All of the material was sourced from an adjacent property called cedar glen, and when i initially arrived i thought i was looking for two trees (for the brush huts) and enough willow to make 2 fifteen foot willow tunnels. When i arrived the willow was in short supply, and what maple i could find was either relatively rare on the site, unless it had been recently cut down and was sprouting up again, a process called coppicing. (more precisely coppicing is taking advantage, and creating annual cycles between coppice areas which you cut down, of trees which re-sprout from the bark collar after a tree is cut. it is an old technology of farming trees which has been practiced for over 2000 years.) the property being called ‘cedar glen’ you could guess which young saplings i was cutting out. that’s right, the eastern white cedar. there is something infinitely satisfying, and somehow right, or ethical about using the materials of small scale forest management to effect such beautiful little children’s spaces. I walked through the woods, populated with large black cherries, white ash, and literally thousands of small cedar saplings, growing together as if for comfort. others call this growing competitively, though it was useful to release the larger cedars of their competition while harvesting for the willow, now cedar tunnels. it may be a stretch of the imagination, but i sincerely believe that this ethic carries over into the material, and thereafter into whatever is created out of it. this balance of the application of differing traditional technologies through understanding different uses of the living pars of plants and trees is, in my opinion, of great effect to children learning, since more intellectual concepts may be harder to ‘sink in’ to their excitable minds.

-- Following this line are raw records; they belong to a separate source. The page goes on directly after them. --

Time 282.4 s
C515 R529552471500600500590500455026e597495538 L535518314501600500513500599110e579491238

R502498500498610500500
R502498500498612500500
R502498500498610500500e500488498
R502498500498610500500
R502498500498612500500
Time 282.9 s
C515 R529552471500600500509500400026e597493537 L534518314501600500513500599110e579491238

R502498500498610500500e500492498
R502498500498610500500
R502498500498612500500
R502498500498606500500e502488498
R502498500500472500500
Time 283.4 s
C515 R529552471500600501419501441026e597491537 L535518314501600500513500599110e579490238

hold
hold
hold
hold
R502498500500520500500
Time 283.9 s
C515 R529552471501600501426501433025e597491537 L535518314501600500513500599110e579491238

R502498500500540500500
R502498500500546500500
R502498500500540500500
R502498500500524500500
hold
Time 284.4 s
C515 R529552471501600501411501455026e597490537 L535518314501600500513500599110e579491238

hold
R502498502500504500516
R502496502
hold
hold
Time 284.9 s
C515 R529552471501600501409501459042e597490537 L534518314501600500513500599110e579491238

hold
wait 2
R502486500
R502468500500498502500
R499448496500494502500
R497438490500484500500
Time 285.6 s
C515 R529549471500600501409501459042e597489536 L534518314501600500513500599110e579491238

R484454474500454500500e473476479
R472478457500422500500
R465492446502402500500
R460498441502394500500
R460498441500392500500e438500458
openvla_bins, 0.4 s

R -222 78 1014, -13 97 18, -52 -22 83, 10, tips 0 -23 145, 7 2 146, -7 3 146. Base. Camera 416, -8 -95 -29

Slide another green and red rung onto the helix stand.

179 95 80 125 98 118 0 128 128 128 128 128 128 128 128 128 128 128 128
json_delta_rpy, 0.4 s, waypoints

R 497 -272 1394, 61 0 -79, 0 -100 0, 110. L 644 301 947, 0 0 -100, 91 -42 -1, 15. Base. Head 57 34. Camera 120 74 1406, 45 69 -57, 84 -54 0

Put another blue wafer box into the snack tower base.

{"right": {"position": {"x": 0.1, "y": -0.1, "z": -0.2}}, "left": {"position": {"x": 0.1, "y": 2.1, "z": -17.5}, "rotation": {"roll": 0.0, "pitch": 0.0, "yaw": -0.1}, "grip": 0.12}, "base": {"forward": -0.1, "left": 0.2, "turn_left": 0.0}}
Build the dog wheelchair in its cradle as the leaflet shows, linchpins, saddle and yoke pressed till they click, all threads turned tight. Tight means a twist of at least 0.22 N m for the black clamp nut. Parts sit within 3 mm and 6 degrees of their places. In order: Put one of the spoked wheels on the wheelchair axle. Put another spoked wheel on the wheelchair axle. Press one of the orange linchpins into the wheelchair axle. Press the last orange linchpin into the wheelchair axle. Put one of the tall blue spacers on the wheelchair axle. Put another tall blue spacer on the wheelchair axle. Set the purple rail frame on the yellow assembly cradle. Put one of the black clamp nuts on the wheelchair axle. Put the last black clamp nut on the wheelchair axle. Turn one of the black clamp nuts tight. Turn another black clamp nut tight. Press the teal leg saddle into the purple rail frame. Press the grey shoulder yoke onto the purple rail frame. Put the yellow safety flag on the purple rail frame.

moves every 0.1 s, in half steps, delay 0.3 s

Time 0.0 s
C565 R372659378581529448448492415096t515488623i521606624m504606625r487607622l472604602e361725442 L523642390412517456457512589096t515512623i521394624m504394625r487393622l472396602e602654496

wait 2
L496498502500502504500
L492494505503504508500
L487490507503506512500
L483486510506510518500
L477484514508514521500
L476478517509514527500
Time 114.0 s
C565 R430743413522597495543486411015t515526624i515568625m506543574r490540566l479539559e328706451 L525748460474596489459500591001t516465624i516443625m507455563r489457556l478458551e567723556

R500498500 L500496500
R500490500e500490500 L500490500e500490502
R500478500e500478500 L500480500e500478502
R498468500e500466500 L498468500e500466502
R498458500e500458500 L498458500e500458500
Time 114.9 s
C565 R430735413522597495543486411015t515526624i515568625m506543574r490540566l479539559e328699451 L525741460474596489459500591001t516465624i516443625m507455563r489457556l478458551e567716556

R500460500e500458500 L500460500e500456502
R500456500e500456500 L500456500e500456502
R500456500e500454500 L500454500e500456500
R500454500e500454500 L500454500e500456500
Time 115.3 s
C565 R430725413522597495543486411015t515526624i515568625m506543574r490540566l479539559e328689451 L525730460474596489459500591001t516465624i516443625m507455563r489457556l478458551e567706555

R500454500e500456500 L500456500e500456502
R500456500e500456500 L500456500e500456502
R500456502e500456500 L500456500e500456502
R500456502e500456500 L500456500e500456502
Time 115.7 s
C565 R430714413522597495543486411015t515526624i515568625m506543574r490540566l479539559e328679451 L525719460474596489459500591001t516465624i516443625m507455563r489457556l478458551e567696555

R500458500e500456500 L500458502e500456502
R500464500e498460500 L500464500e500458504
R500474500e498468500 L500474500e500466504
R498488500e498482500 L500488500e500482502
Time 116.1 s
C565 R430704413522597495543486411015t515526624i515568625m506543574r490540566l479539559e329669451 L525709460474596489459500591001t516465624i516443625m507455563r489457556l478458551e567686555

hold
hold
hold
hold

in the coming two weeks, which mark the beginning of june, i will continue to upload images of these shelters. right now you can clearly see the woven grape vine, cut by a crew of 250 volunteers at cedar glen, the maple, ash, white pine and other upright structural poles, though what you cannot see in the image is the small binding cedar rope, laboriously made from the inner bark, and lashed in to prevent kids from getting their limbs stuck in the hut.

after weaving the entirety of the tunnel, we planted scarlet runner beans inside of little seed insects made of soil, clay and seeds with the preschool kids at the ymca. in the fall of 2012 we are going to inter-plant willow cuttings to fill in the tunnel over the succeeding seasons.
captured here is the 10 seconds which we allotted for me to teach ymca staff to make rope, painstakingly harvested from the cedar uprights prior to installation the day before. the moment after this photo was taken, a horde of preschool kids came out to help build the tunnel, and plant the garden.
the rope game
as mentioned in the previous caption, this is the children installing their cedar bark rope…..one of the little girls made 15 sections of rope in an hour, far surpassing my expectations of children’s attention span and being an excellent teacher to the adult she was paired with, for her amazing passion for bark rope!